Un autre jour il m’a dit: Je vous ai vu au Mexique avec votre femme. Vous aviez un appareil photo entre les mains, un Rolleiflex je crois, vous faisiez du tourisme et là, vous étiez devant la pyramide de Kukulkan que vous essayiez de faire entrer dans la photo. Cela vous dit quelque chose?
MOI: Nous ne sommes jamais allés là-bas. Vous êtes sûr que c’était nous?
LUI: L’image disait que c’était vous.
MOI: Quel âge avions-nous?
LUI: Oh, vous étiez jeunes, la quarantaine peut-être.
MOI: Quand nous avions quarante ans, nos enfants étaient petits, ils voyageaient avec nous. Jamais nous n’avons voyagé sans eux. Ou peut-être deux ou trois fois à Paris, et une fois à Londres. Pas davantage. Ils n’étaient pas sur la photo?
LUI: Non, il n’y avait que vous sur la photo, et aucun autre touriste. Vous sortez d’une forêt où volent des perroquets ou des oiseaux de ce genre, et soudain, dans une clairière, la pyramide apparaît devant vous. Et votre femme se tient dans votre dos, tandis que vous vous approchez juste assez pour faire entrer la pyramide dans la photo. Comme on la voit, votre femme est très belle. Très lumineuse. Elle est prise de profil, dans un instant où elle se tourne, si bien que son visage est flou.
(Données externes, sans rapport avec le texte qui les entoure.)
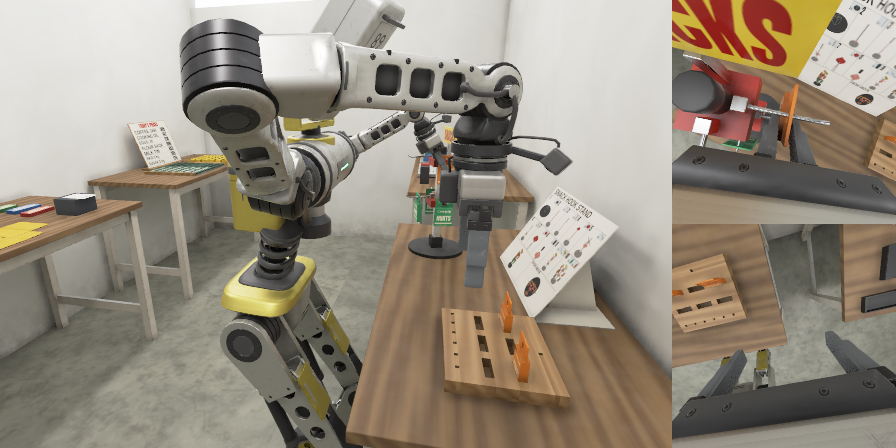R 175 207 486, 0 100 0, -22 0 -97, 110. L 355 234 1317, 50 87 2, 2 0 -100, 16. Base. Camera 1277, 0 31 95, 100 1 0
MOI: Le pire, c’est que ça ressemble assez! (Rire.) Où avez-vous pêché cela?
LUI: Et je ne veux pas m'appesantir sur le sujet, je ne voulais même pas vous en parler, mais puisque nous y sommes, autant le dire: il y a beaucoup d’autres photos aussi qui défilent à toute vitesse, associées à celle-ci.
MOI: Je ne comprends pas.
LUI: Oh, quantité de photos qui sont prises, non pas devant la pyramide mais dans votre chambre d’hôtel.
MOI: Dans notre chambre d’hôtel?
LUI: Oui, dans votre chambre d’hôtel. Vous êtes des touristes, il faut bien que la nuit vous dormiez quelque part, et même que vous fassiez la sieste, pendant de longues heures de la journée, quand il fait trop chaud pour sortir, et que vous preniez des douches. Est-ce que je me fais comprendre?
MOI: Oh, oui, maintenant je vois très bien. Vous essayez de me faire entendre que, sur ces photos, ma chère femme est dévêtue.
LUI: Elle l’est, en effet. Et pardon, mais je vous y vois aussi.
MOI: Moi aussi? Comment cela?
LUI: Cette chambre a beau être petite, elle n’en est pas moins meublée d’un grand lit, toujours défait, et d’une petite table en bois sur laquelle sont posées une machine à écrire et une rame de papier. Et puis, il y a un miroir. Un grand miroir. Vous imaginez la chose, ou faut-il que je vous fasse un dessin?
MOI: Vous voulez dire que, dans cette chambre, on nous voit tous deux dans le miroir?
LUI: Exactement. Sur beaucoup de photos, l’appareil que vous tenez entre vos mains apparaît dans le miroir, au premier plan, et votre femme se tient à côté de vous. Vous lui avez demandé de s’approcher assez pour entrer dans le cadre. Et elle se montre fièrement. D’une manière très digne et très belle. Vous pouvez me croire, ces images n’ont rien d’indécent.
MOI: Vous m’avez presque convaincu. Et puis, au point où nous en sommes, dommage que je ne les voie pas, moi aussi, ces photos. Que je ne les aie pas gardées.
LUI: Ne vous plaignez pas. Grâce à moi, grâce au pauvre fantôme que je suis, maintenant vous les verrez.
MOI: Mais on ne m’avait pas dit que vous étiez un assassin?